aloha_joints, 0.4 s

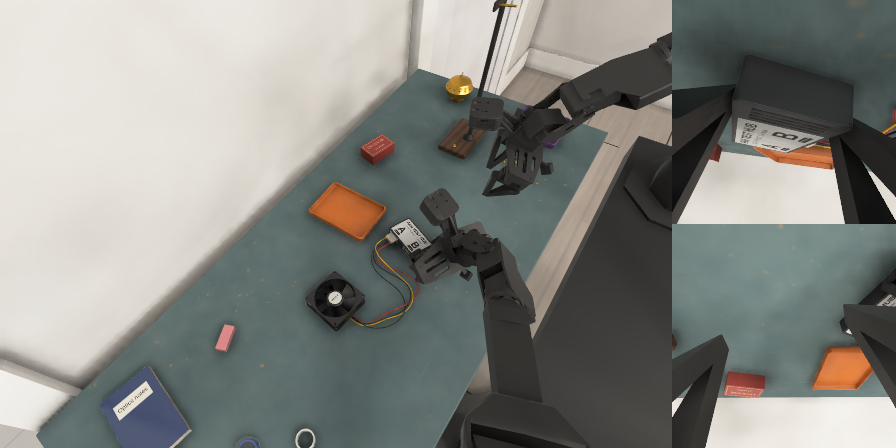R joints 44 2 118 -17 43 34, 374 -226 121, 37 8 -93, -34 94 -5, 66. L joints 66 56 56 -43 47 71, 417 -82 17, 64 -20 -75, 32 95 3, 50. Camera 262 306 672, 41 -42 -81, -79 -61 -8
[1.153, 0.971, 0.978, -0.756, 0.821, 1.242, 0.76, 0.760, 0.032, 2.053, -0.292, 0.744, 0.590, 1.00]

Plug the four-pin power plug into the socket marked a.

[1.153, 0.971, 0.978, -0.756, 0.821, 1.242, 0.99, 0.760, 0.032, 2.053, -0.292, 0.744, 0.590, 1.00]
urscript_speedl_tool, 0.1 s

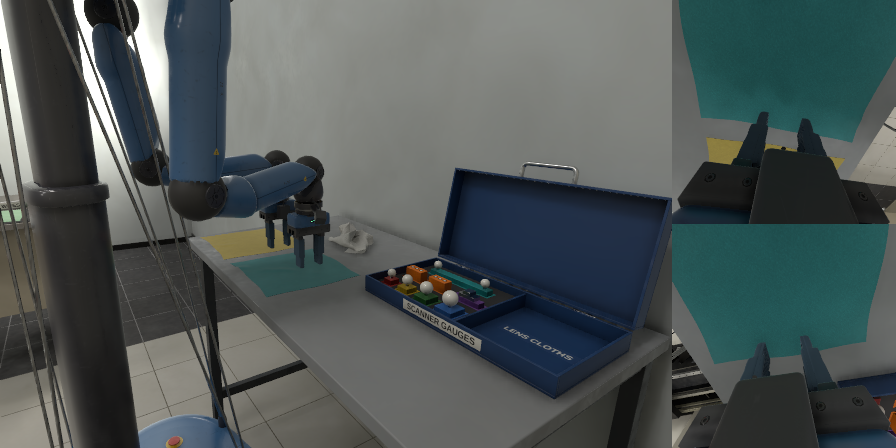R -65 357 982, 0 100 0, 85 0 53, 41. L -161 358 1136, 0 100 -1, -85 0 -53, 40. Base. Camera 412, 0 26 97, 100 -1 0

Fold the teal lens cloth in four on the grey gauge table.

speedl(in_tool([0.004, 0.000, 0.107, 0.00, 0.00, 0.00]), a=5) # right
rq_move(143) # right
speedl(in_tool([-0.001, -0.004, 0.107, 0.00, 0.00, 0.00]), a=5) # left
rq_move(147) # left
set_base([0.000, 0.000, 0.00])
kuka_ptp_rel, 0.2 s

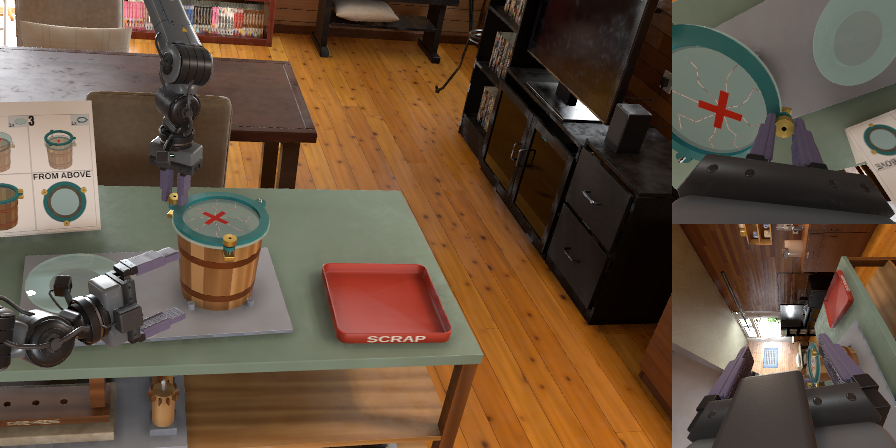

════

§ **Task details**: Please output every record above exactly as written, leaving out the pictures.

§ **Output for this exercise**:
aloha_joints, 0.4 s

R joints 44 2 118 -17 43 34, 374 -226 121, 37 8 -93, -34 94 -5, 66. L joints 66 56 56 -43 47 71, 417 -82 17, 64 -20 -75, 32 95 3, 50. Camera 262 306 672, 41 -42 -81, -79 -61 -8
[1.153, 0.971, 0.978, -0.756, 0.821, 1.242, 0.76, 0.760, 0.032, 2.053, -0.292, 0.744, 0.590, 1.00]

Plug the four-pin power plug into the socket marked a.

[1.153, 0.971, 0.978, -0.756, 0.821, 1.242, 0.99, 0.760, 0.032, 2.053, -0.292, 0.744, 0.590, 1.00]
urscript_speedl_tool, 0.1 s

R -65 357 982, 0 100 0, 85 0 53, 41. L -161 358 1136, 0 100 -1, -85 0 -53, 40. Base. Camera 412, 0 26 97, 100 -1 0

Fold the teal lens cloth in four on the grey gauge table.

speedl(in_tool([0.004, 0.000, 0.107, 0.00, 0.00, 0.00]), a=5) # right
rq_move(143) # right
speedl(in_tool([-0.001, -0.004, 0.107, 0.00, 0.00, 0.00]), a=5) # left
rq_move(147) # left
set_base([0.000, 0.000, 0.00])
kuka_ptp_rel, 0.2 s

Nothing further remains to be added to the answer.